2月26日、メキシコ国内で2014年に43人の学生が失踪した事件から29カ月目にあたり、首都メキシコシティーでの抗議活動で顔を赤く塗った女性たち。メキシコでは「麻薬戦争」による犠牲者が後を絶たない(ロイター) 2月26日、メキシコ国内で2014年に43人の学生が失踪した事件から29カ月目にあたり、首都メキシコシティーでの抗議活動で顔を赤く塗った女性たち。メキシコでは「麻薬戦争」による犠牲者が後を絶たない(ロイター)

 ここ10年ほどで、死者は20万人以上、行方不明者は約3万人に上るという。中米メキシコで続いている「麻薬戦争」による犠牲者の数だ。「カルテル」と呼ばれる麻薬組織同士の抗争、それを制圧しようとするメキシコ当局や軍、さらには米国の麻薬取締局(DEA)などが入り乱れた“戦争”は終わりが見通せず、抗争に絡んだ誘拐や殺人が常態化している。犠牲者の中には一般人も多く、3月上旬には、メキシコ東部ベラクルス州の農場から240人以上の男女の殺害遺体が見つかった。抗争に巻き込まれたとみられる遺体は10代から20代とみられ、極めてむごたらしい状態だったという。

9割近い企業が「治安に不安」

 メキシコのメディアやAFP通信などによると、240人以上の遺体が見つかった農場では、掘られた無数の穴に遺体が埋められていたという。遺体は手厚く埋葬されていたわけではない。掘り起こされたのは、大量の頭蓋骨や、首を切断されたり、四肢を切断されたりした遺体だった。

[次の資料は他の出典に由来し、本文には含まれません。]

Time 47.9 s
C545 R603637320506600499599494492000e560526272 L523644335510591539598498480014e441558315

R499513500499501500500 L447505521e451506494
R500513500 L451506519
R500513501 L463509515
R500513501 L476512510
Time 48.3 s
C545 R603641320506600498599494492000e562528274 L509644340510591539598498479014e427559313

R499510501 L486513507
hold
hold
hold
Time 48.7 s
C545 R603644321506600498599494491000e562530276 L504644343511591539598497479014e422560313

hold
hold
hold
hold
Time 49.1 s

 現場となったベラクルス州は、メキシコ湾西岸に位置する。メキシコ国立統計地理情報院(INEGI)が、犯罪が企業活動に与える影響に関する調査結果を発表(在メキシコ日本大使館のホームページに掲載)したところによると、同州は「治安情勢に不安がある」と回答した企業の割合が88・9%と、メキシコ全31州と1連邦区で3番目に高かった。